The other option is to keep the notion of a model the same, but change the definition of $\models$. Now, $M \models x = y$ is defined to mean that, for every variable assignment $s$, $(M,s) \models x = y$ in the sense of the previous paragraph. But of course this is not likely to hold; in this sense we with have $M \not \models x = y$ as long as $M$ has at least two elements in its domain.

These approaches give the same truth values to all sentences - they only differ for formulas that have free variables. In many areas of mathematical logic, we are mostly interested in truth values of sentences. The main area where the second convention is useful is in universal algebra, where they often look at "equational theories". In that context, they tend to use formulas with free variables as axioms, rather than sentences without free variables. And they are interested in models where every variable assignment satisfies the formulas, not just some random variable assignment. So they often use the second convention.

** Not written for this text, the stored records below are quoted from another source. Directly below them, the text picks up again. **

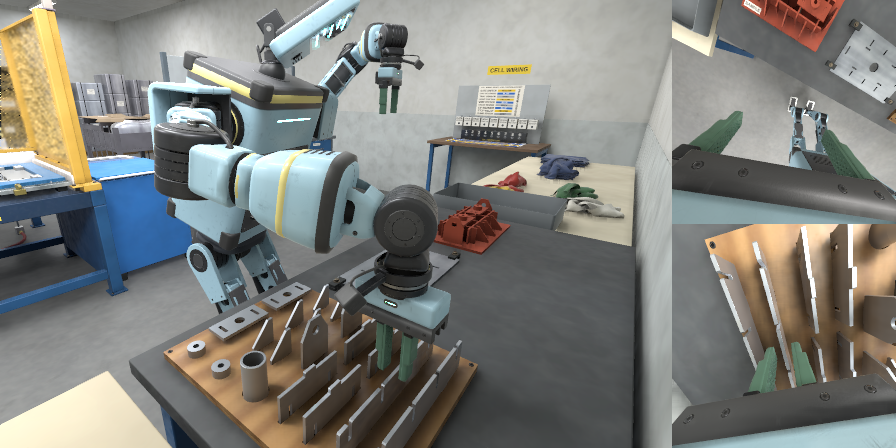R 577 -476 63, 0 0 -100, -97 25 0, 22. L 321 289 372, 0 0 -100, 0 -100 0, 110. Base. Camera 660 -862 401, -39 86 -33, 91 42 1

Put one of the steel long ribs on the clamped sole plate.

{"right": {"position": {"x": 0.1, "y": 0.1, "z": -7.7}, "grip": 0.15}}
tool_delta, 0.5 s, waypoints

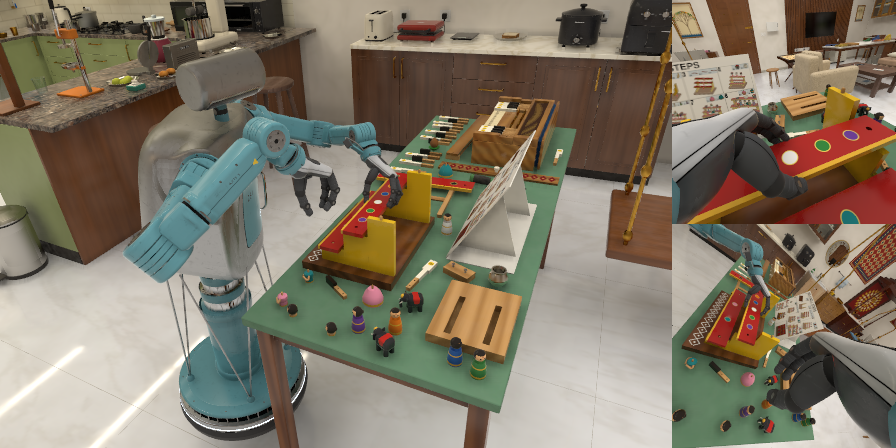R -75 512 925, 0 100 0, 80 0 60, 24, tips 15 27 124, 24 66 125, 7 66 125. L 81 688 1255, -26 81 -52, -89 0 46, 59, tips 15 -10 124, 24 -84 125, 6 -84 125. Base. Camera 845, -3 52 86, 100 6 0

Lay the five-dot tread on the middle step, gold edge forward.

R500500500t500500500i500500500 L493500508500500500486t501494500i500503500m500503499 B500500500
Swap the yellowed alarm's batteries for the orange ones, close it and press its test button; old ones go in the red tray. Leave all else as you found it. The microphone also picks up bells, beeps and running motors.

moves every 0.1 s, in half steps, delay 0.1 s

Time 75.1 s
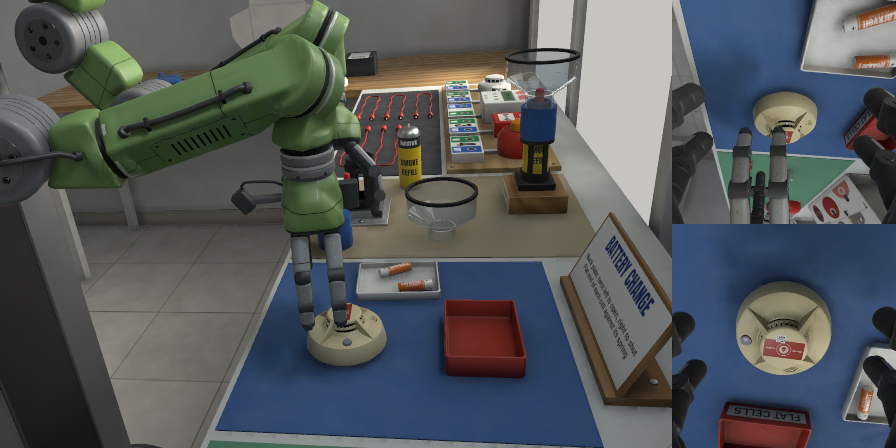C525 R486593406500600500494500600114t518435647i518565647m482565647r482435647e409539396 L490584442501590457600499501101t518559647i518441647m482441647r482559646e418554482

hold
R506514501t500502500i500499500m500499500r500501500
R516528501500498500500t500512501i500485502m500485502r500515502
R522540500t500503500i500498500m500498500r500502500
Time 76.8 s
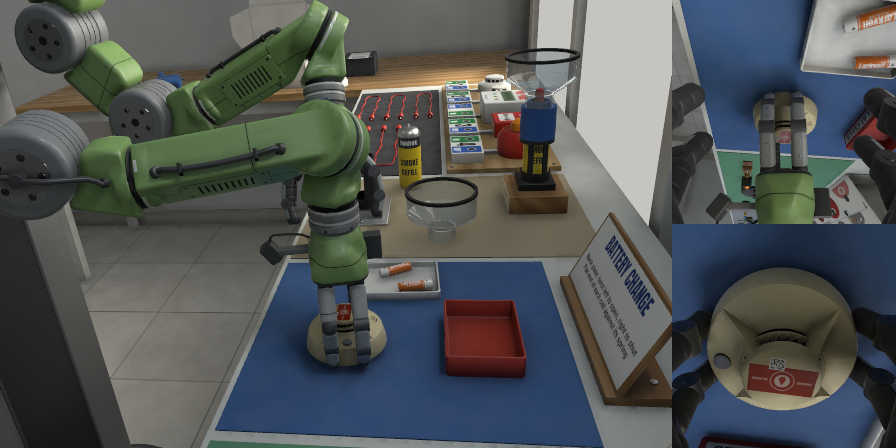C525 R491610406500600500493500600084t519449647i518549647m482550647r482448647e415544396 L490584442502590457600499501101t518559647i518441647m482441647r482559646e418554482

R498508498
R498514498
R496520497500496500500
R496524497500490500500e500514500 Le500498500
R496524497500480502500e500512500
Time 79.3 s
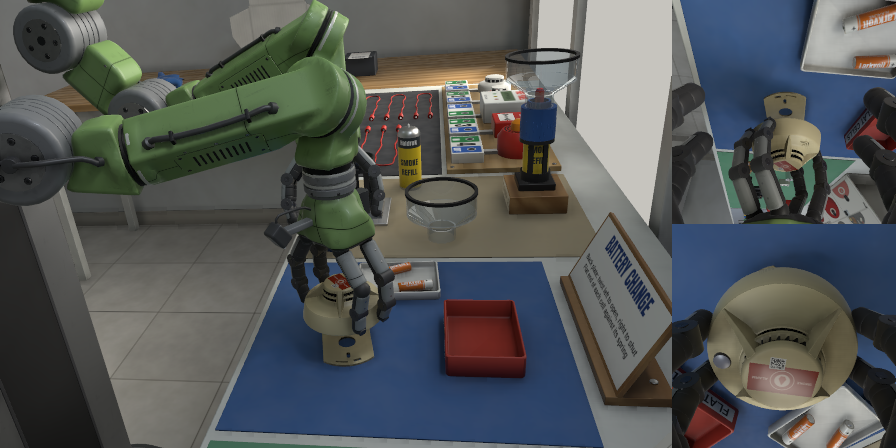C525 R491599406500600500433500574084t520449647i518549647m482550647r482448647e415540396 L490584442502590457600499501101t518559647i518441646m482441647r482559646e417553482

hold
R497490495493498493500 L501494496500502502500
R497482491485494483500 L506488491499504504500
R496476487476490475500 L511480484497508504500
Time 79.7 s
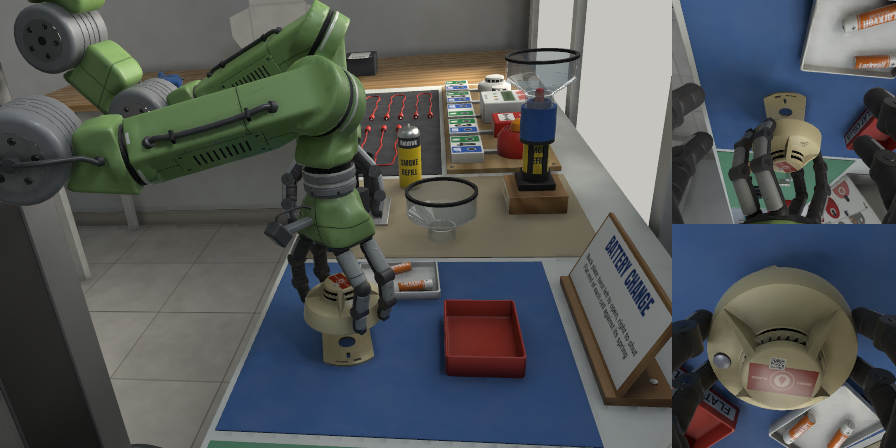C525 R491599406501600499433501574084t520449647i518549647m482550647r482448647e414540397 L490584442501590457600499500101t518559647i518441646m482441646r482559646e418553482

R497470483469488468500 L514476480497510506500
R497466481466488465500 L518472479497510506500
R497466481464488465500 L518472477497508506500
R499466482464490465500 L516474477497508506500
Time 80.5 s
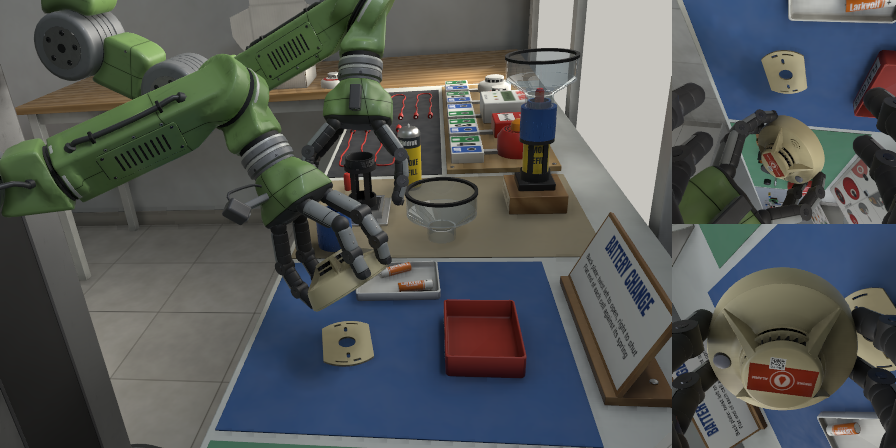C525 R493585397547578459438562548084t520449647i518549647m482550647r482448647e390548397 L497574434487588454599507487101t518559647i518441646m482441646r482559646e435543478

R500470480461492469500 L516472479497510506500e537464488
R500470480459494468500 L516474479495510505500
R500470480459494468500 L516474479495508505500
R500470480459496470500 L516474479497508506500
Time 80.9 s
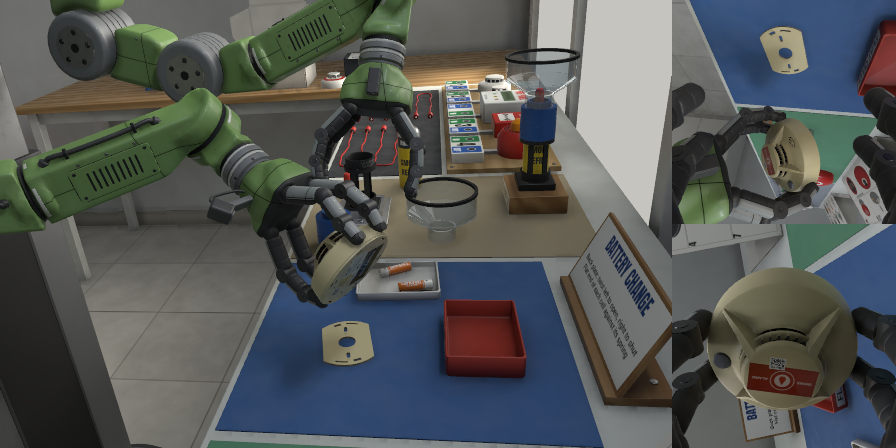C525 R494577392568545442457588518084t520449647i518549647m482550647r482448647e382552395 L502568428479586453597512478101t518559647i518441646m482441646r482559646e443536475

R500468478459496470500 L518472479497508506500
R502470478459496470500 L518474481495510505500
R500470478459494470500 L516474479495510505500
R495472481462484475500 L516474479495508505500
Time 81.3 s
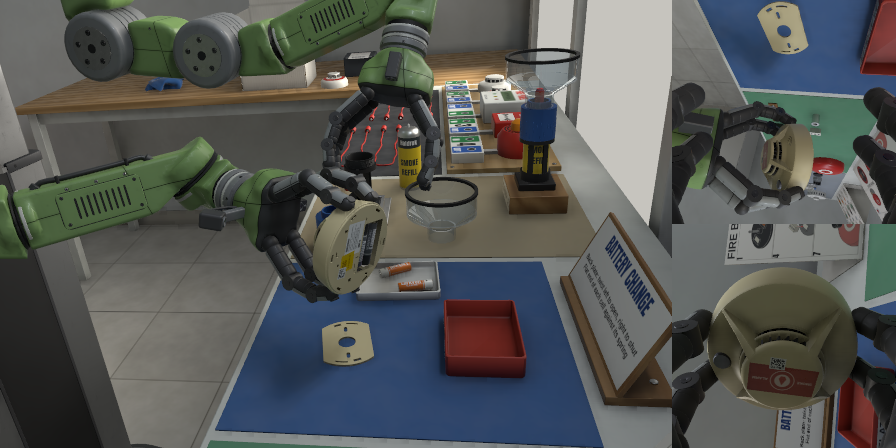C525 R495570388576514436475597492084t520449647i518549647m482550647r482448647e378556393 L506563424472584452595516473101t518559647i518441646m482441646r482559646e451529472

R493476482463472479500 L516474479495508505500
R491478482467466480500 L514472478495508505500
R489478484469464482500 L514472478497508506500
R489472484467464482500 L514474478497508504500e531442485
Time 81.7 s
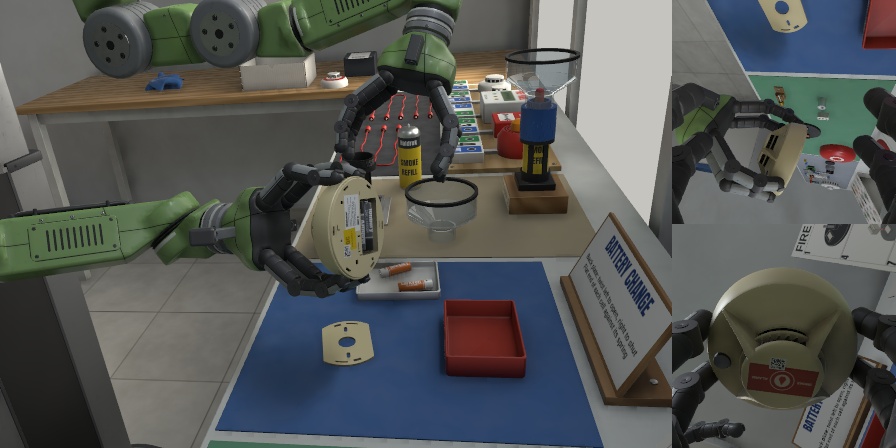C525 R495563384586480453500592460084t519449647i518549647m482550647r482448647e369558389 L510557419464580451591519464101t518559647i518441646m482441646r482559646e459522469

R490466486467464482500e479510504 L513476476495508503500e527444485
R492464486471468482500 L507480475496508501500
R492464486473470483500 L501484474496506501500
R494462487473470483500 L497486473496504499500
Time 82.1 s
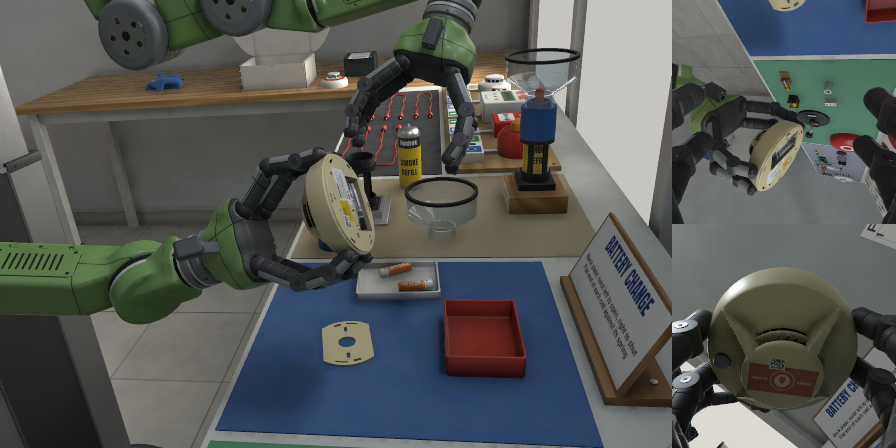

I do recommend Enderton's book for a clear presentation of the first convention, the one where $A(x)$ does not necessarily imply $(\forall x)A(x)$.

$\endgroup$
  • $\begingroup$ Related: math.stackexchange.com/questions/97939/… $\endgroup$ – Carl Mummert Nov 22 '13 at 1:21
  • 1
    $\begingroup$ Thanks ! Cristal clear. My feeling is that (often) ML textbooks does not spend enough time clarifying this kind of "little" issues. $\endgroup$ – Mauro ALLEGRANZA Nov 22 '13 at 8:03
  • $\begingroup$ Example 1. Hunter [Metalogic (1972)] uses Mendelson's definition based on variable assignment, he avoids Gen rule, and so he is able to prove Deduction Theorem without usual restrictrions. At first reading, for me was diffuclt to grasp "how he can change" the Deduction Theorem. $\endgroup$ – Mauro ALLEGRANZA Nov 22 '13 at 8:07
2
$\begingroup$

Edit I've rewritten completely the answer after a re-read of Mendelson's book, apparently it has been passed from last time I've read that book.

As you noticed Mendelson's definition doesn't allow to deduce that

$$ A(x) \models \forall x A(x)$$

since it's not said that for any given sequence (i.e. an valuation of the variables $s$ if $s$ satisfies $A(x)$ then $s$ satisfies also $\forall x A(x)$).

Suppose we use a different semantics, for instance suppose that $$A \models B$$ means that for every interpretation that makes true $A$ makes true also $B$. From this would follows that $A(x) \models \forall x A(x)$. Nonetheless it wouldn't follow that $A \models B$ is equivalent to $\models A \rightarrow B$, indeed that's the case for the formulas $A(x)$ and $\forall x A(x)$: an interpretation for which $A(x)$ is one such that every sequence $s$ makes $A(x)$ true and so it must be that such interpretation makes $\forall x A(x)$ true, hence $A(x) \models \forall x A(x)$, anyway $\not \models A(x) \rightarrow \forall x A(x)$ since there are interpretations which don't make this true.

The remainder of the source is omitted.